The synthetic organization, part 1

pencil by Paul Worthington

I had dinner last night with my friend,
Mark Minie, who has a tremendous range of experience in immunology, high tech and biotech. While these are always wide ranging discussions last night’s had some special resonance (e.g. WBBA, indirect costs at the UW, the paradigm shifting activities of Craig Venter, the boundary moving work of WALL-E).

The confluence of these topics, along with a host of others, led me to reflect on the changes that will take place in organizations that are supposed to support and germinate creativity.

Industrial and academic approaches towards teaching, learning and understanding have been analytical for most of the last century – breaking complex processes down into simpler units and then working to understand them. These approaches have been very successful, producing many of the scientific advances we now enjoy.

But we are more and more entering a time where synthesis (the Greek words making up synthesis accurately describe just what it is) becomes paramount. Modern organizational approaches have not been as successful here, mainly because synthesis requires a social aspect that is often not supported in academia, or in much of industry, at least the biotech industry.

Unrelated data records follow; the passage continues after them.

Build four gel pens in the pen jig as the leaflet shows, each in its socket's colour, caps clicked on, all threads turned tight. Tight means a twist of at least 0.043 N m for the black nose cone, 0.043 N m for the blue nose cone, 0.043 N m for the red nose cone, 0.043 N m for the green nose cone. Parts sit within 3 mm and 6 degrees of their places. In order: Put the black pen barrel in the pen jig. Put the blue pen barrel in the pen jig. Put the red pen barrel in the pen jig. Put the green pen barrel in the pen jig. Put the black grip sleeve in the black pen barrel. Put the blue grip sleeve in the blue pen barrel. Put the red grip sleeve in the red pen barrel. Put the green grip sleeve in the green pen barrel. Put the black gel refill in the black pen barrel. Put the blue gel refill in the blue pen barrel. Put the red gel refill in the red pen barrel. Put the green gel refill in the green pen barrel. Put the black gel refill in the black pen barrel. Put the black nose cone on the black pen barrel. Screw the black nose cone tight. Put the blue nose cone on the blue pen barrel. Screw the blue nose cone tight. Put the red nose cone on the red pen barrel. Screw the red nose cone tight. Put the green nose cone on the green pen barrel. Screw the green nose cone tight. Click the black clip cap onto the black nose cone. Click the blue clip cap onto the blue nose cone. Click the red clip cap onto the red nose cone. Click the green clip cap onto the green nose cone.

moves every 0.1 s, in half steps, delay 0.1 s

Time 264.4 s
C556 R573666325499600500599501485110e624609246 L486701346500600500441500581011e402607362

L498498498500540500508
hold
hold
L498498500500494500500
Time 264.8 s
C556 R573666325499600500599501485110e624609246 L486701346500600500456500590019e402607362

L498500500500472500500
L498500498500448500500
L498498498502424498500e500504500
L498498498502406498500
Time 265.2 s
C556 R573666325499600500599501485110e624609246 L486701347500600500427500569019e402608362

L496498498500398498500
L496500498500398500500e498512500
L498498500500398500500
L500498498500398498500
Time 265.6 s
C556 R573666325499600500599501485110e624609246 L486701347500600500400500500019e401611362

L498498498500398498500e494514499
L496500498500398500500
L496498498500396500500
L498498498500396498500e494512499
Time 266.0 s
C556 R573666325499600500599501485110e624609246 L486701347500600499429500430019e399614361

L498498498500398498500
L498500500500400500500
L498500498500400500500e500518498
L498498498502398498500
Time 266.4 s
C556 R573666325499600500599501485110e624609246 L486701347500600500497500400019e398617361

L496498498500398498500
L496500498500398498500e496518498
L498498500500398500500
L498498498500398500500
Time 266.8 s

Analysis can be accomplished by a single lecturer talking to a large group, breaking down complex knowledge into bite-size bits for the students. Synthesis is almost the reverse, the bite-size portions are built back up, to be used by the group to create knowledge. Few academic organizations can accomplish this easily.

Venter, throughout most of his career, has taken synthetic approaches to solving scientific questions. Others were isolating single DNA fragments individually from entire genomes(some with genes and some without), laboriously determining where on the chromosome the sequence resided, then what the actual sequence was in detail and then trying to determine just what the sequence did, if anything.

Venter cloned large numbers of gene fragments directly, rapidly sequenced them, then used computer programs to put all the pieces together and went from there.

He built up his knowledge from many different, small pieces in order to understand. His shotgun approaches revolutionized the manner by which the human genome was characterized and still has ramifications today.

But his approach, putting the pieces together to determine the whole, was met with a lot of controversy. Synthesis was just not a model for doing biological research. His work, and that of many others who understood the importance of this approach, was disruptive and paradigm-shifting.

Most organizations are great at analysis but few seem to do synthesis well. Yet, many of the problems we face today (i.e. climate change, energy use, cancer therapies) are synthetic in nature (pun intended). How does one create an environment that fosters synthesis?

Pixar is an example. Harvard Business Online has a great article detailing just how different Pixar is from every other movie studio. It has been able to maintain its innovative culture and keep its creative talent from leaving, all while delivering nine hit movies in a row.